Wiltshire, an English county, bounded by Gloucestershire, Berks, Hants, Dorset, and Somerset. Its greatest length, N. to S., is 54 miles; its greatest breadth, 37; and the area, 1354 sq. m., or 866,677 acres. Pop. (1801) 183,S20; (1841) 256,280; (1901) 273,845. This unusually small proportion of inhabitants is due to the presence of extensive tracts of open pasture-land in the centre and north of the county - Salisbury Plain and the Marlborough Downs. The river systems divide near Devizes, whence the Somerset Avon, entering Wilts from Gloucester, flows to the Severn below Bristol; the Hampshire Avon flows by Salisbury to the English Channel at Christchurch; and the Kennet flows to join the Thames at Reading. Chalk occupies far the larger portion of the county, which culminates on the Berkshire border in Inkpen or Hackpen Beacon (972 feet). Iron ore was worked and smelted in remote antiquity, but of late only in the vicinity of Seend, and since of Westbury. The industries are chiefly agricultural - dairy-farming in the N., and grazing in the S. Large flocks of sheep feed on Salisbury Plain. Calne sends out much Wiltshire bacon. There is also an important manufacturing element - broadcloth at Bradford and Trowbridge, and Wilton carpets. Though the rolling open country is as a rule monotonous, there is much charming scenery in the valleys and broken hill districts; Savernake Forest and Cranbourne Chace have hardly changed for centuries.

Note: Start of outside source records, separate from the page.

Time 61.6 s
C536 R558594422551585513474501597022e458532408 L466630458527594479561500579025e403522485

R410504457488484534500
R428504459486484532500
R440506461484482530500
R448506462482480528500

Wiltshire was settled by the Romans, and the defeat of the British at Old Sarum in 552 was the first important Saxon success. The victory at Barbury (556) included the shire in Wessex, of which kingdom Wilton became the capital. At Wilton Alfred suffered his first defeat from the Danes; at Edington (Ethandune), near West-bury, he defeated Guthrum. Wilton - itself named from the river Wyly - gave name to the county as Wiltonscire. Waller's defeat at Round-way Hill, Devizes, and the gallant defence of Wardour Castle by Lady Arundell were the chief local episodes of the Great Rebellion. Till 1832 Wiltshire returned thirty-four members, till 1867 eighteen, then till 1885 fifteen, and now six only - five for county divisions and one for Salisbury. The municipalities are Calne, Chippenham, Devizes, Malmesbury, Marlborough, Salisbury, and Wilton. For the archAelogist Wilts excels every county in England, containing as it does Stonehenge, Avebury, Silbury Hill, innumerable barrows and earthworks, the most perfect Anglo-Saxon church in existence at Brad-ford-on-Avon, Salisbury Cathedral, Malmesbury Abbey, Longleat, etc. See works by Aubrey (ed. by Jackson, 1862), Hoare(8 vols. 1812-44), Britton (3 vols. 1801-25), Moody (1851), J. E. Jackson (2 vols. 1867-72), W. H. Jones (3 vols. 1865-80), Kite (1880), Stratford (1882), R. Jefferies {Life in a Southern County, 1882), A. C. Smith (1884-85), and Worth (1887), besides the Wilts Archœological Magazine (since 1853).